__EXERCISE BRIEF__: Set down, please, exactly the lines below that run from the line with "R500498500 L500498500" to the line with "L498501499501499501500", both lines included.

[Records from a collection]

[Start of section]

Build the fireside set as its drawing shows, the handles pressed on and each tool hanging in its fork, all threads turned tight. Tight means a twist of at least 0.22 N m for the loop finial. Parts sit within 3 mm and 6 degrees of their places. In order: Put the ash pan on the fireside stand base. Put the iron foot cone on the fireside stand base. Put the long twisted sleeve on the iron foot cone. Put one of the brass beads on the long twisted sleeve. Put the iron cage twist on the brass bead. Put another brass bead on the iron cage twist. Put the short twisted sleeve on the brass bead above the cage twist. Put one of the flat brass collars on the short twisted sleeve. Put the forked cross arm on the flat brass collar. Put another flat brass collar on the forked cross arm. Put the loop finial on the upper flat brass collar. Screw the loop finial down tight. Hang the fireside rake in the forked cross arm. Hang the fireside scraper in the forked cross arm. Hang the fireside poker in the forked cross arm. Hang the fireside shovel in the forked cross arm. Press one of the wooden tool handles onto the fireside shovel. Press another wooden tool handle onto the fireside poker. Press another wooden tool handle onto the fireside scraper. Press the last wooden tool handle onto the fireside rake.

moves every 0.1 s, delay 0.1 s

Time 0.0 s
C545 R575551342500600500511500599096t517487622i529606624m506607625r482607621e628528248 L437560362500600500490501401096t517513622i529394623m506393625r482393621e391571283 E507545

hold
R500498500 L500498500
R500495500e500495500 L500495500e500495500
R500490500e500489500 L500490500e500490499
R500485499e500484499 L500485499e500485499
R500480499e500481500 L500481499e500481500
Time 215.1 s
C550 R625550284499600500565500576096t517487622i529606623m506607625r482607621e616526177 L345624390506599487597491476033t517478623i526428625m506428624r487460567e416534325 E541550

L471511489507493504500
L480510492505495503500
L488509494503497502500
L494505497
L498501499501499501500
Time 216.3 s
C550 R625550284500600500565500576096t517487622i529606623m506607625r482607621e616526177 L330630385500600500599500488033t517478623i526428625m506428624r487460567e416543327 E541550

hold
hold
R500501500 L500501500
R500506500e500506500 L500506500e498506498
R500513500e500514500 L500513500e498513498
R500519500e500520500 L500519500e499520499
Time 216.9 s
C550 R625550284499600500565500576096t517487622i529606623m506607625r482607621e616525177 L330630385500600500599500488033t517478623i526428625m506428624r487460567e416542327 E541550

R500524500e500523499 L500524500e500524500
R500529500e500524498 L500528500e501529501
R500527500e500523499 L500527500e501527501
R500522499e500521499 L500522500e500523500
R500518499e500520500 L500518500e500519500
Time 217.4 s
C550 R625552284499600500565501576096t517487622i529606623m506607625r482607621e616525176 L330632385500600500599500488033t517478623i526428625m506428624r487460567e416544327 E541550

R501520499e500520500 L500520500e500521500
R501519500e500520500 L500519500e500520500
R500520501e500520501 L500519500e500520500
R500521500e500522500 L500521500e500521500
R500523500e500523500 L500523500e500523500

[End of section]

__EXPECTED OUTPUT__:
R500498500 L500498500
R500495500e500495500 L500495500e500495500
R500490500e500489500 L500490500e500490499
R500485499e500484499 L500485499e500485499
R500480499e500481500 L500481499e500481500
Time 215.1 s
C550 R625550284499600500565500576096t517487622i529606623m506607625r482607621e616526177 L345624390506599487597491476033t517478623i526428625m506428624r487460567e416534325 E541550

L471511489507493504500
L480510492505495503500
L488509494503497502500
L494505497
L498501499501499501500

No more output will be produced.